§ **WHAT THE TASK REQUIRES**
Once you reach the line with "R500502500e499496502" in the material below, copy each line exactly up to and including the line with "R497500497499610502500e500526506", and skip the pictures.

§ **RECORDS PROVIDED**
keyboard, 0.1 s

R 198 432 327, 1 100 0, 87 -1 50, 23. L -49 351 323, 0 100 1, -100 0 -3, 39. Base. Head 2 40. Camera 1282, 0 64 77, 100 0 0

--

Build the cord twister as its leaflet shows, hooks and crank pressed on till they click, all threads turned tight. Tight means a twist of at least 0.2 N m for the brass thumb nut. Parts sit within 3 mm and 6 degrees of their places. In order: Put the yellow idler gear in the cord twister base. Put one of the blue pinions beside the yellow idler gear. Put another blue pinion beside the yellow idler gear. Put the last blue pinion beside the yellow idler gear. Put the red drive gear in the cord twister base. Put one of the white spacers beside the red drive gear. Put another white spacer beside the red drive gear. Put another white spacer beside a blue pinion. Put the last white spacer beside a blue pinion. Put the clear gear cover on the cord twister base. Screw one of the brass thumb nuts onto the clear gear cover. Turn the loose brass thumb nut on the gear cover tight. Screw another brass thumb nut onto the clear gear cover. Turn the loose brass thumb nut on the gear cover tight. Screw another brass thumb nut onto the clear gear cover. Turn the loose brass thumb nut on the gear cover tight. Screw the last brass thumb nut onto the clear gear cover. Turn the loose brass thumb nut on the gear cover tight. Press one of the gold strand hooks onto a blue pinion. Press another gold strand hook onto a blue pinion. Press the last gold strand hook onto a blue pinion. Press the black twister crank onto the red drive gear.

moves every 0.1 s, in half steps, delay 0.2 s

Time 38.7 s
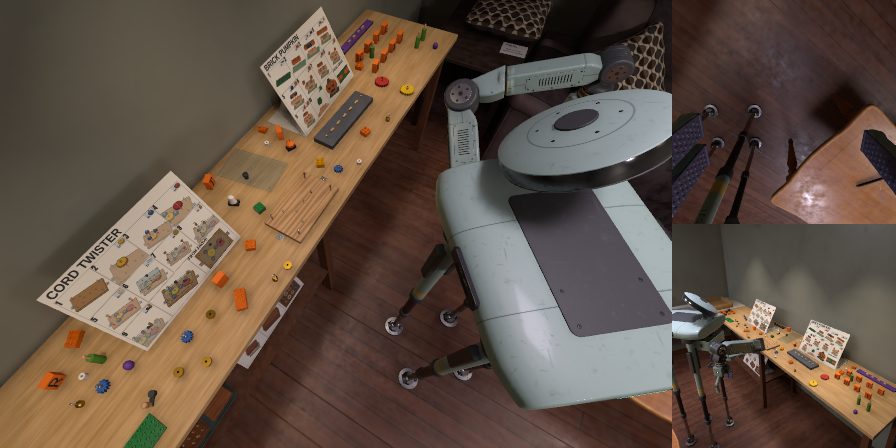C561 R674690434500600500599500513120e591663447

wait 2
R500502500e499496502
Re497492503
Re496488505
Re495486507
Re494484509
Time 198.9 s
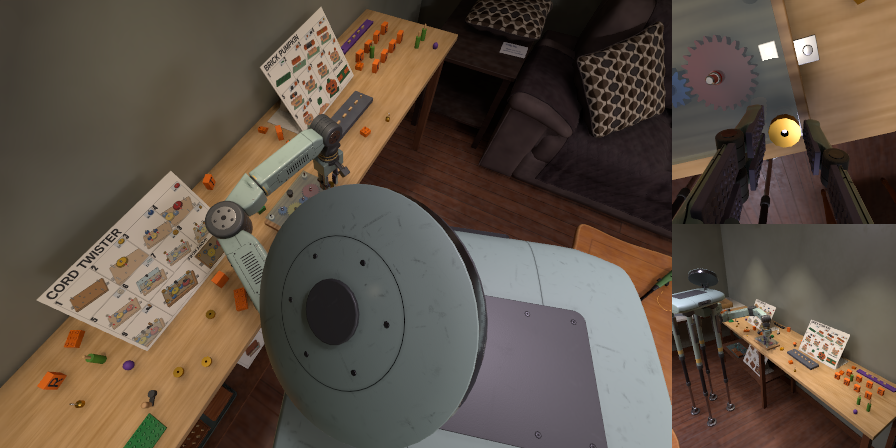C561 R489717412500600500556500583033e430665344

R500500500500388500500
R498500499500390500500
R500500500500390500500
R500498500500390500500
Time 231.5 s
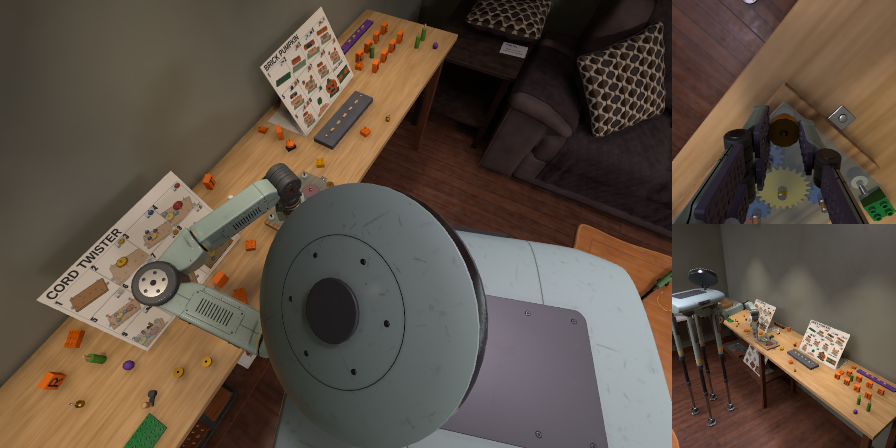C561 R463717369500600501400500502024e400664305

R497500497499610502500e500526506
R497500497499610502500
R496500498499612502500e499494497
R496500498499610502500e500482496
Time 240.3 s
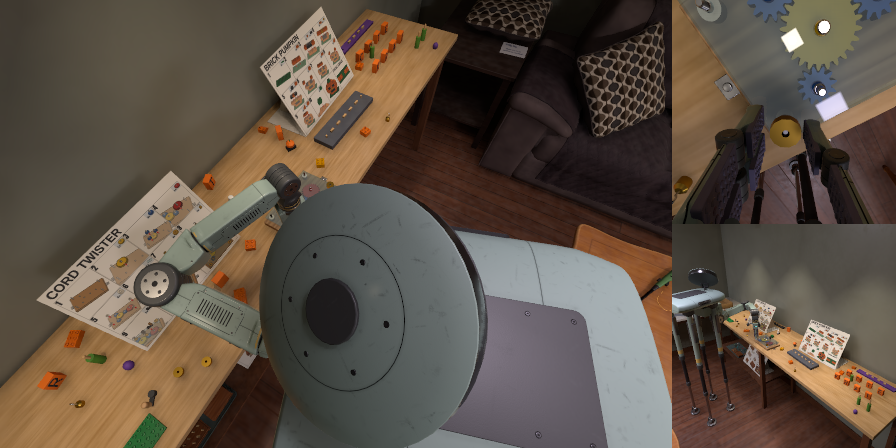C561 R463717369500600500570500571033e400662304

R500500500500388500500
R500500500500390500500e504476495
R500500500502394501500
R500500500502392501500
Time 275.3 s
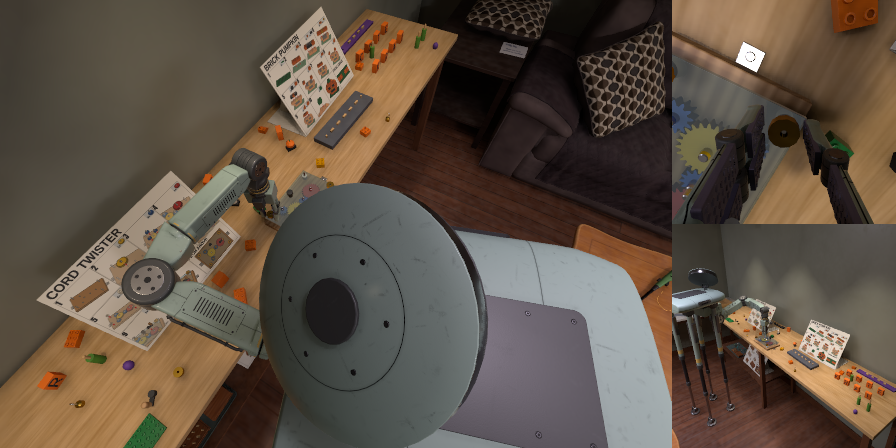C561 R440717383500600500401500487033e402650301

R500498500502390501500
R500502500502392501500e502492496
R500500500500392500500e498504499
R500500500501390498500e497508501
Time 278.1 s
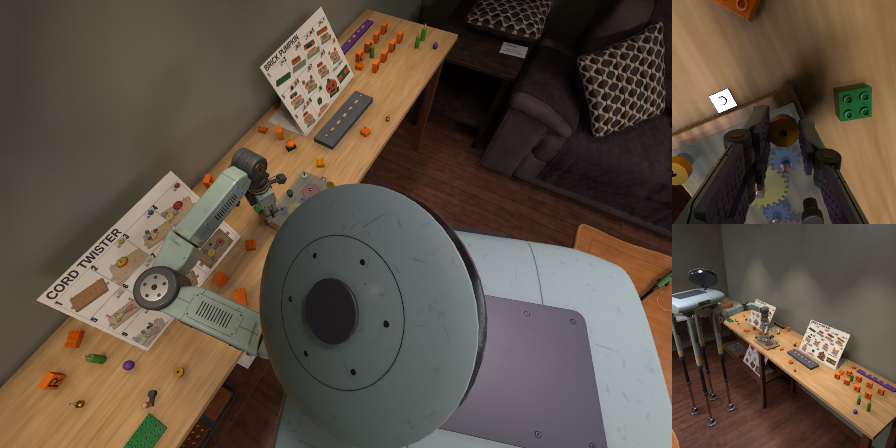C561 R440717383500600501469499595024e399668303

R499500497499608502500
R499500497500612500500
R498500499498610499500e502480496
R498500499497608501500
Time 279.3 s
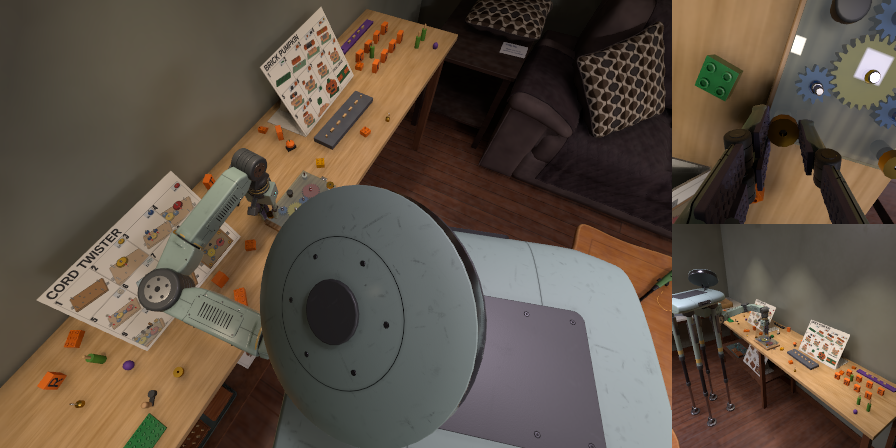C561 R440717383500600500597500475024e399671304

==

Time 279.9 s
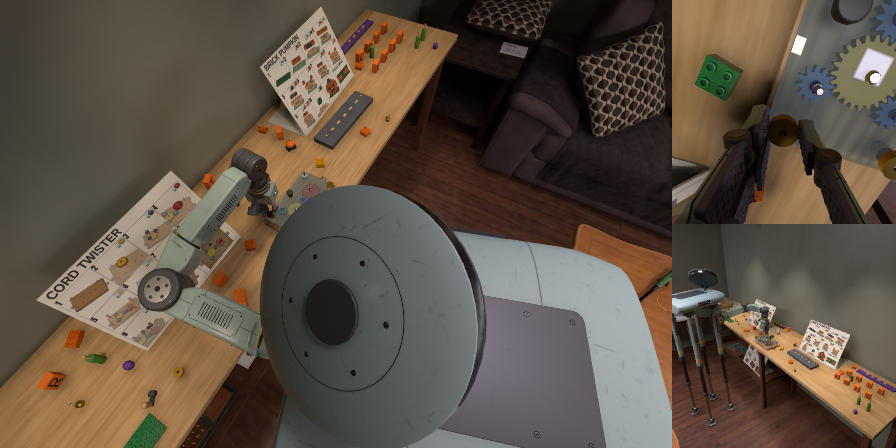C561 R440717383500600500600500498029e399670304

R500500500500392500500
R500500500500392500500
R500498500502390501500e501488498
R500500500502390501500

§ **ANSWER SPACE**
R500502500e499496502
Re497492503
Re496488505
Re495486507
Re494484509
Time 198.9 s
C561 R489717412500600500556500583033e430665344

R500500500500388500500
R498500499500390500500
R500500500500390500500
R500498500500390500500
Time 231.5 s
C561 R463717369500600501400500502024e400664305

R497500497499610502500e500526506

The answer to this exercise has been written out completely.